Najgorsze były chyba dla mnie „wolne lekcje” – takie na których nauczyciel nie prowadził zajęć, tylko uzupełniał zaległości w dzienniku, albo gdy było zastępstwo. Dzieci wtedy zajmowały się swoimi sprawami, gadały, a ja nie byłam w stanie do nikogo się odezwać – strasznie głupio się z tym czułam, to była dla mnie prawdziwa tortura. Tak było przez całą podstawówkę i liceum. Gdy w liceum mieliśmy robione zdjęcie klasowe, wpisywaliśmy sobie potem na odwrocie dedykacje. Zwykle pisało się „miłej i sympatycznej”, „zwariowanej” itp, a mi wiele osób pisało „cichej”, „spokojnej” – bardzo mnie to zawstydziło i w następnych latach nie prosiłam już nikogo o dedykację. Panicznie bałam się referatów – zawsze się od nich wymigiwałam, wydawały mi się czymś nie do przejścia.
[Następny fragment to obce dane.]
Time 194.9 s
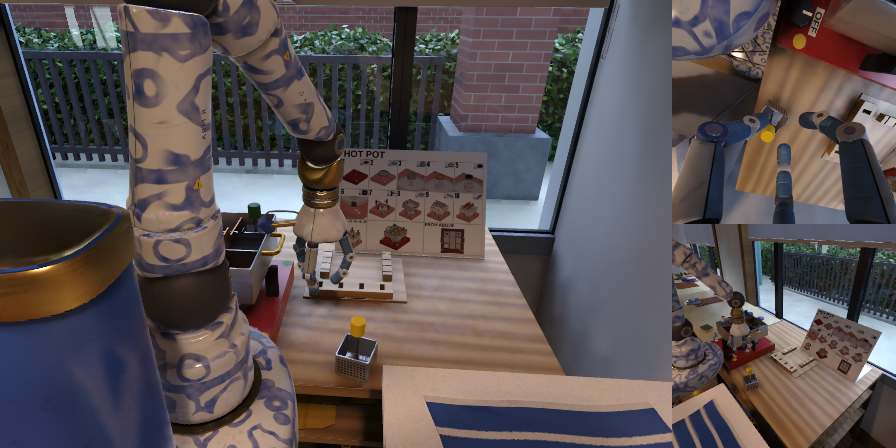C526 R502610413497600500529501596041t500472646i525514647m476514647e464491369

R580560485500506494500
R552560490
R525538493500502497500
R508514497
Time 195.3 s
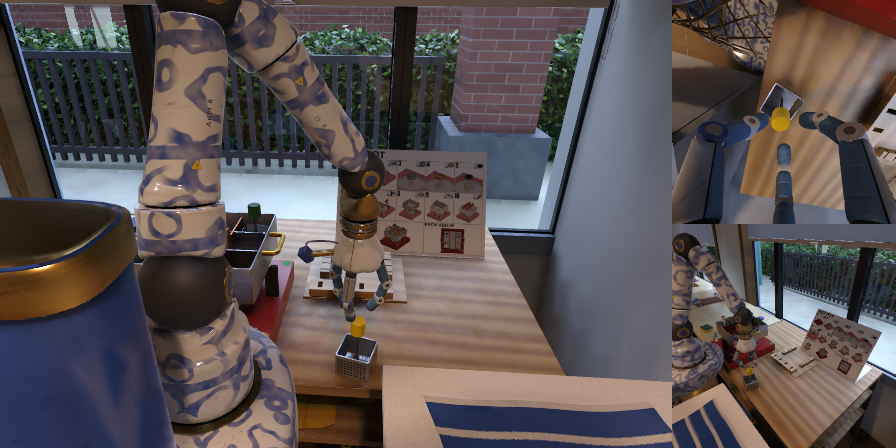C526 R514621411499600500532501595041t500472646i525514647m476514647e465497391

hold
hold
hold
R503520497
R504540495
W szkole doświadczałam bardzo silnych stresów. Przed każdym kolejnym początkiem roku szkolnego byłam jakby sparaliżowana ze strachu, ale nie dzieliłam się tym z nikim. Myślę, że moi rodzice nie mieli o tym pojęcia. Dopiero na studiach, gdzie miałam nowe koleżanki, ze zdziwieniem odkryłam, że czuję się normalnie. Ale niemożność odezwania się w szerszym gronie pozostała.

Potrafiłam nie przyjść np. na seminarium magisterskie, gdzie miałam „występować” przed ok. 6 osobami. Podczas praktyk w szkole – zdarzało mi się nie dotrzeć na lekcje, które miałam prowadzić. Potem dręczyły mnie ogromne wyrzuty sumienia. Paradoksalnie zaczęłam pracować w szkole – także zdarzało mi się nie przychodzić na własne lekcje.
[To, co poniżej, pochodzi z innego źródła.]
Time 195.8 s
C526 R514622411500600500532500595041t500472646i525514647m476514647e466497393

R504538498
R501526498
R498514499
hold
Od kiedy pamiętam imprezy rodzinne – siedzenie przy stole z dorosłymi – to był koszmar. Nie mogłam wydobyć z siebie głosu. Po przejściu do dziecięcego pokoju swobodnie bawiłam się z dziećmi. Ten stres siedzenia przy stole pozostał mi do dziś. Tylko sporadycznie odzywam się w szerszym gronie, nawet jeśli jest to grono mojego rodzeństwa i ich rodzin. Mogę rozmawiać tylko cicho z kimś siedzącym obok. Zdarza się też, że ktoś mnie blokuje. Wtedy w jego towarzystwie wyduszam z siebie tylko kilka kurtuazyjnych słów i potem nie potrafię się już odezwać. Pamiętam, że przed ślubem myślałam, że pewnie najtrudniejsze w małżeństwie będą dla mnie imprezy rodzinne. I rzeczywiście wszystkie urodziny, chrzty itp ogromnie dużo mnie kosztują i jak tylko mogę ograniczam ilość gości (w kameralnym gronie jest łatwiej), czym niektórym się narażam.
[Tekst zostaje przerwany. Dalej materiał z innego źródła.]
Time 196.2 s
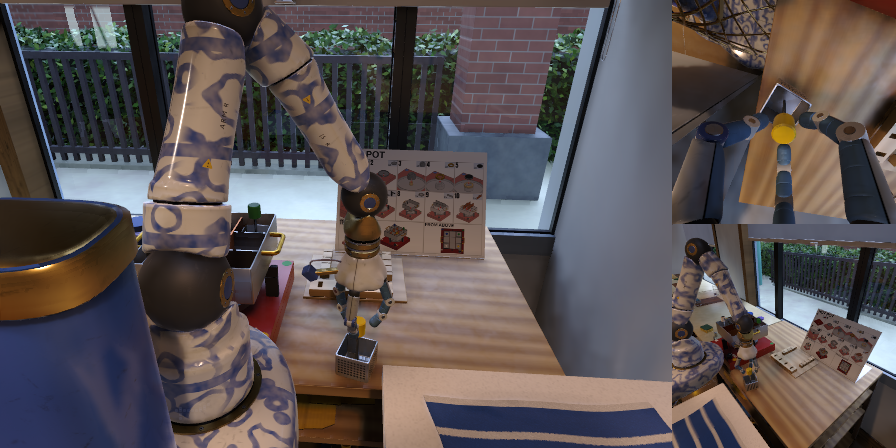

Nauczyłam się żyć z tą moją dziwną przypadłością, ale przyznam, że zdeterminowała ona wiele moich życiowych wyborów, np pewnie w dużej mierze przez nią nie poszłam na wymarzone studia, czego potem przez wiele lat żałowałam. Nie udało mi się także do tej pory znaleźć satysfakcjonującej pracy – mam na koncie kilka porażek zawodowych. Myślę, że gdybym wcześniej poddała się terapii, moje życie byłoby łatwiejsze.